In-house testing equipment helps confirm products will pass FDA evaluations before being submitted to the FDA for this testing.
In addition, the company has expertise in attaining FDA approval. Its sole focus for now is class 2 medical devices — including knee, hip, spine and dental implants — because the approval path for these items, while strict, is known and defined. Understanding what the FDA will expect informs product development from the beginning. “If I know the FDA is going to demand the device withstand 5 million loading cycles, then let’s design it for this requirement and confirm it meets this requirement before ever submitting it,” Dang says. Test equipment matches what FDA regulators use in their own evaluations, and over time, this aspect of PrinterPrezz’s service — its successful anticipation of the FDA’s demands — will only get better. The challenges of winning approval for one customer’s invention will inevitably impart lessons that aid later customers.

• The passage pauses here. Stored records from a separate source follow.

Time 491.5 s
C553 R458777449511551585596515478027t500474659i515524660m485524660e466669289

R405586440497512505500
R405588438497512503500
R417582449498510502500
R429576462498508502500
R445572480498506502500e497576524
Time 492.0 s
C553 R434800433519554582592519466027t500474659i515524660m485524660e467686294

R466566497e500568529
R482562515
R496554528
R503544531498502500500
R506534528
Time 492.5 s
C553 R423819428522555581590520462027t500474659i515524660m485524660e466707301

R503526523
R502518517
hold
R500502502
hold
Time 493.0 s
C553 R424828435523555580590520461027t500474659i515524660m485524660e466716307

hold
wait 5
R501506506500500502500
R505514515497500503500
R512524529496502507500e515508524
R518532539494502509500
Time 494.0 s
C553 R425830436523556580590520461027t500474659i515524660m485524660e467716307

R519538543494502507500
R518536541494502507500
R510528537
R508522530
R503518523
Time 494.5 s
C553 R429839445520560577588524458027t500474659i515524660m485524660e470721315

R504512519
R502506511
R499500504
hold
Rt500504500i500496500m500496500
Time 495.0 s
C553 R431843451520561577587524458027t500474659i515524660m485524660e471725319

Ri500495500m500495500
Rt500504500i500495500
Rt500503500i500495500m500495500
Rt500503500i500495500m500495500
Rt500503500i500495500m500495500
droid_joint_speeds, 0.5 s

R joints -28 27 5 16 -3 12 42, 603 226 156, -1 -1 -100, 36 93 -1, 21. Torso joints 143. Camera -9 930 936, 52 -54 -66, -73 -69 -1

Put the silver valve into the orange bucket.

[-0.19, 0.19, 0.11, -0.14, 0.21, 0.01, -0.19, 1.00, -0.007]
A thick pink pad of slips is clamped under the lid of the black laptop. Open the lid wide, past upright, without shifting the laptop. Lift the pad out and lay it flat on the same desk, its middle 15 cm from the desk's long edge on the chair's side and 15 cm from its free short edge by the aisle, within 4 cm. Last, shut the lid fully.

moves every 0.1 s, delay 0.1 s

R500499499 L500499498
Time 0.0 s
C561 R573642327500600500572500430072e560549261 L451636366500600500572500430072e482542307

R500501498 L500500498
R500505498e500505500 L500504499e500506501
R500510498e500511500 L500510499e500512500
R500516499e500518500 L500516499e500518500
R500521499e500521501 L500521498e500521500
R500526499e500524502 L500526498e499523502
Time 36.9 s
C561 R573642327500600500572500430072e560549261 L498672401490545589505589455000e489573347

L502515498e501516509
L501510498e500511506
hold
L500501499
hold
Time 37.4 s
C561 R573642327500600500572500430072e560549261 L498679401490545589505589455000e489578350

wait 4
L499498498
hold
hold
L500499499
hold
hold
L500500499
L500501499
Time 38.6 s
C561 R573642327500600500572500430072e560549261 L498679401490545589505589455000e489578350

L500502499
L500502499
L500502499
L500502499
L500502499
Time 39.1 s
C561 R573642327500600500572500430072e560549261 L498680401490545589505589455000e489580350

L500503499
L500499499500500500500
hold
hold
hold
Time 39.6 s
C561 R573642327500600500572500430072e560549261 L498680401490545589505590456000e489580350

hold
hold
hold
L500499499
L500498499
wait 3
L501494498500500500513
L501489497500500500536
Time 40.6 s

Finally — fundamentally — PrinterPrezz has production capability, the heart of why the company exists and the role it expects to play. Product development is performed on the same additive platform that will be used in full production, whatever that platform might be. The company’s six metal AM machines come from 3D Systems, EOS, GE Arcam and Renishaw. The diversity allows the company to be unbiased toward any platform, seeking the machine that best realizes the geometry a given device needs. Similarly, it uses design software from Ansys, Materialise and nTopology for much the same reason — to have the software in-house that best realizes the geometry needed. For an unaided surgeon or hospital to find the means to test this array of different software and hardware combinations in parallel so rapidly would be impractical at best.
“We want to be one purchase order for all of development and production.”
The company also has capabilities in-house for related considerations such as powder metallurgy and heat treating, with coating to be added soon. “We want to be one purchase order for all of development and production,” Shetty says.
Indeed, combining development and production into one organization encourages rapid progress from one to the other, he notes. “We have no incentive for product development to continue any longer than it has to,” he says. PrinterPrezz’s interests are the same as the inventor’s: Get the product successfully into production; get the product to market.
Manufacturing with a Small Footprint
A significant amount of implant production can occur inside this small building. PrinterPrezz says it already has enough additive production capacity to serve the needs of about 16 different implant products.
And once all four initial customers are in full production, PrinterPrezz will be at about one-quarter capacity. This fact points to one other striking detail about AM and the new type of manufacturing provider it suggests — namely, the compactness of the footprint of production. PrinterPrezz’s six additive machines and the related resources around them fill a few small rooms within a light industrial space in a commercial office park. Yet the company estimates this capacity would be enough to fulfill not just the full production needs of the first four customers, but the full production needs of 16 orthopedic implant products of roughly the same manufacturing quantities.
Of course, capacity will have increased before it could ever be committed to this extent. PrinterPrezz will keep on scaling up, its founders note, so that it always has AM capacity for developing the next medical device while it meets the production needs of the implants it has brought to market already.